Sobre la calidad de la
película hemos escuchado muchas mentiras y verdades a medias. En efecto, no está
a la altura de sus predecesoras, eso es innegable. Pero resulta tremendamente
hipócrita valorar esta tercera parte a través de la sola comparación con la
primera y la segunda, según muchos entre las obras cumbre del séptimo arte. La
acogida de ciertos sectores de la crítica y de la opinión pública condicionaron
el reconocimiento de una gran película que, aun con defectos, aqueja el nivel
del listón de las anteriores.
Sobre alguno de los
errores: Sofia Coppola como Mary Corleone. La elección de la hija del ilustrísimo
auteur es probablemente el mayor
error de una película que, por lo demás, goza de un reparto brillante. El
perfil personal de Sofia coincidía con el papel, una niña de papá –muy snob– y con marcadas raíces italianas.
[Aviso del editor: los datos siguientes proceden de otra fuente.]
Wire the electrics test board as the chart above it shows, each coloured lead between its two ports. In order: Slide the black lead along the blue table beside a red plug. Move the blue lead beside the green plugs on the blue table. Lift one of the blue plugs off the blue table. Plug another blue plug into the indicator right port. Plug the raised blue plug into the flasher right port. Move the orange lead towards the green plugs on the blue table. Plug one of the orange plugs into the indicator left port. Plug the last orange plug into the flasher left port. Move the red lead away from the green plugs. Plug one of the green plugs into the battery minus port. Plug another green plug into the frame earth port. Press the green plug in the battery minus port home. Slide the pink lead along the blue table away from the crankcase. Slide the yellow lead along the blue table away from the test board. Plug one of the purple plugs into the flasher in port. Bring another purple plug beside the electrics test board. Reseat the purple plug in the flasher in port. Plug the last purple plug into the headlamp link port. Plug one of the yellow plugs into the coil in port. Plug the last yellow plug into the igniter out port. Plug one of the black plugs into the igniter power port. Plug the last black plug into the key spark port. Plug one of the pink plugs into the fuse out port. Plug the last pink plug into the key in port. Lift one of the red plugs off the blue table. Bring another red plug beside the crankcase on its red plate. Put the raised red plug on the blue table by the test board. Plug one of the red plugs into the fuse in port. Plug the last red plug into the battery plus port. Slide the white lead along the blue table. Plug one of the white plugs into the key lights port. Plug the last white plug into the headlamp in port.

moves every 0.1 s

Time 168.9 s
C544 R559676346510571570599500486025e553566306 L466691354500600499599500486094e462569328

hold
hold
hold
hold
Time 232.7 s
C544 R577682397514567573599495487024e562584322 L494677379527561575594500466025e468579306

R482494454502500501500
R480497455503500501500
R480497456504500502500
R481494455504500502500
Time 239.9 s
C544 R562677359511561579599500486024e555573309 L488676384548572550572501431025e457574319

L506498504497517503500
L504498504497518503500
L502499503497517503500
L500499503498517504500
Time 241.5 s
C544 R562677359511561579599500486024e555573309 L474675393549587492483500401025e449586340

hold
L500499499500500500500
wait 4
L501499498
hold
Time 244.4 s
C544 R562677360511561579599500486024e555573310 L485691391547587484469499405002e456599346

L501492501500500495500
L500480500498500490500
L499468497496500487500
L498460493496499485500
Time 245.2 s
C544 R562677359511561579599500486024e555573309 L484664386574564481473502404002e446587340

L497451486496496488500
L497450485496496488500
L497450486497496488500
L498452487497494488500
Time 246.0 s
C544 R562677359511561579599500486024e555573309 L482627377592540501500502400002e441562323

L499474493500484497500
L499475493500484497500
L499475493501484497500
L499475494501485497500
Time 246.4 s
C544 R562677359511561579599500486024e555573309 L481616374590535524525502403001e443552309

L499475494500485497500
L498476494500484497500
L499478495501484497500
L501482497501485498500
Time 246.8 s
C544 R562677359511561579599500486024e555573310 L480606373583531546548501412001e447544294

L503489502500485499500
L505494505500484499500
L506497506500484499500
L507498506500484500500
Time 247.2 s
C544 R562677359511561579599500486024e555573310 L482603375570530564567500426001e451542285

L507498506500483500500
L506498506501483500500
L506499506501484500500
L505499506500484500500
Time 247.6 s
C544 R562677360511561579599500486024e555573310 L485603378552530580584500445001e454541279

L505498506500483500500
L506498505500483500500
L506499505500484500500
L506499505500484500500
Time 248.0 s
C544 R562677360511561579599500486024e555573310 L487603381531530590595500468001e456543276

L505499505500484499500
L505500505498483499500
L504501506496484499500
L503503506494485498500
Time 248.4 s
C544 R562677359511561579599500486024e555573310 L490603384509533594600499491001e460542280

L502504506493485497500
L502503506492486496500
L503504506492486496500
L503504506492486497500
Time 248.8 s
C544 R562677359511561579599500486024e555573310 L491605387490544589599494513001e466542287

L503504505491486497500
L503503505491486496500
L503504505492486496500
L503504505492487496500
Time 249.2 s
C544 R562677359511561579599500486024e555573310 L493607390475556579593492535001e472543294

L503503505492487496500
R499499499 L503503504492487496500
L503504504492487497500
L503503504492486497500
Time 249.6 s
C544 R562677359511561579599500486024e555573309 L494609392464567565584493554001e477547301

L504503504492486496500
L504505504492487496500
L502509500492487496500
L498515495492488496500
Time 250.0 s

Pero, aunque físicamente agraciada, su expresividad es inexistente y su actuación
llega a empañar momentos brillantes y partes fundamentales de la historia. Cabe
destacar que esta discutible elección vino desencadenada por la renuncia de la
actriz pensada para el papel: Winona Ryder. Con ella quizá recordaríamos a Mary
Corleone como una dulce e inocente joven (véase, como Ryder en La edad de la inocencia) y no como una snob repelente y pésimamente
interpretada.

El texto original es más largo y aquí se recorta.